For a long time, as I sat in the cosy little parlour, the table of which was dark and polished with the ale of generations spilt upon it, we chatted about the weather, the prospects of harvest, and the latest iniquity of taxation, until in a careless way I remarked—
“I suppose in summer you have lots of visitors down from London.—I mean the people who have big houses about here entertain a lot?”
“Oh, I dunno!” replied the old fellow, sipping his glass which he was taking with me. “The Joiceys do have a lot o’ visitors, and so do the Strongs, but Mrs Olliffe’s been away, an’ has only just come back.”
“And Mr King?”
“He’s been away too. Ridgehill’s been shut up and half the servants away on ’oliday.”
“And they are back now?”
“Yes; Mrs Olliffe’s been abroad—so the butler told me yesterday. But there—” and his lips closed suddenly, as though he had something to say, but feared to utter it.
“Rather a funny lot—so I’ve heard, eh?” I remarked.
“Yes. Nobody can quite make ’em out—to tell the truth. Only the night before last, or, rather, about a quarter to five in the morning, Mrs Olliffe, her brother and another gentleman went by ’ere in a car on their way ’ome. They’d been out all night, so the chauffeur told me yesterday. Mr King drove the car.”
“Out all night!” I echoed, in sudden wonder.
“Yes. And they’d been a long way, judging from the appearance of the car. I ’appened to get up to see the time, and looked out o’ my window just as they came past. It isn’t the first time either that they’ve been out all night. The village knows it, and every one is asking where they go to, and what takes ’em out o’ their beds like that.”
“Who was the gentleman with them?” I inquired eagerly.
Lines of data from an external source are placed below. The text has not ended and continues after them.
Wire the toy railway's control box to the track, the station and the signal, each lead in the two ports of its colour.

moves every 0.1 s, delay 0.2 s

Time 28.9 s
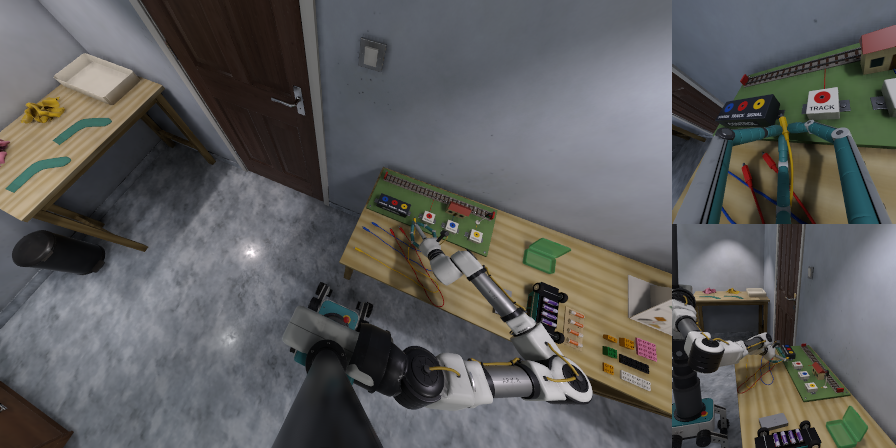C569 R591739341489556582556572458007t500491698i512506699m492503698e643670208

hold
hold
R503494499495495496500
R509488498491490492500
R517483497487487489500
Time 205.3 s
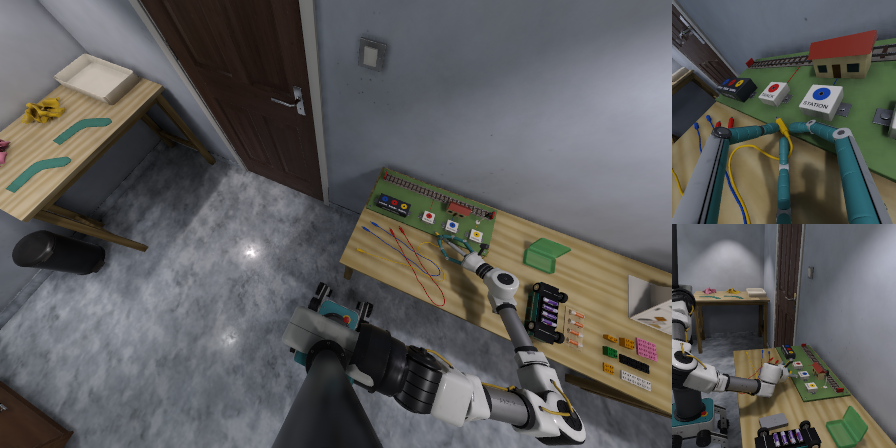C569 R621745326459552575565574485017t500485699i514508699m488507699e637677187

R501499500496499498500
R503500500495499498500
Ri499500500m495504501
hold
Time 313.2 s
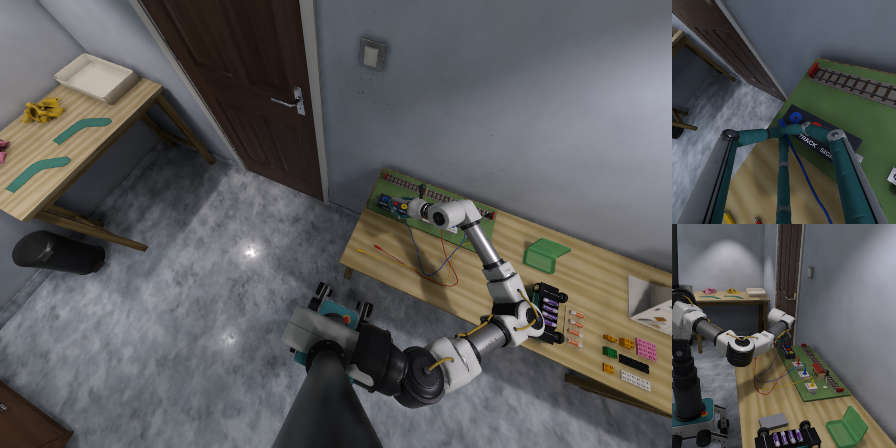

“Ah! I couldn’t see ’im very well. He was in a big frieze coat, and wore a black-and-white check cap. I didn’t catch his face, but, by his clothes, he was a stranger to me.”
“You’ve only seen him on that occasion.”
“Only that once, sir. The chauffeur told me, however, that ’e isn’t staying at Ridgehill, and that nobody saw him. So ’e must ’ave got out after passing through the village. Perhaps it was somebody they were givin’ a lift to. I’ve seen Mrs Olliffe a-takin’ notice of some queer people sometimes. And funnily enough, only yesterday a gentleman came in ’ere and was a-making a lot of inquiries after her. ’E was a foreigner—a Frenchman, I think.”
“A Frenchman!” I cried. “What was he like?”
“Oh! Like most Frenchman. ’E ’ad finnikin’ ways, was middle-aged, with a brown beard which he seemed always a-strokin’. ’E ’ad lunch ’ere, and stayed all the afternoon smokin’ cigarettes and lookin’ through this window as though he hoped to see ’er pass. ’E was so inquisitive that I was glad when ’e’d gone. I suppose,” the man added, “’e’s somebody she’s met abroad, eh?”
But I knew the truth. His inquisitive visitor was Victor Tramu!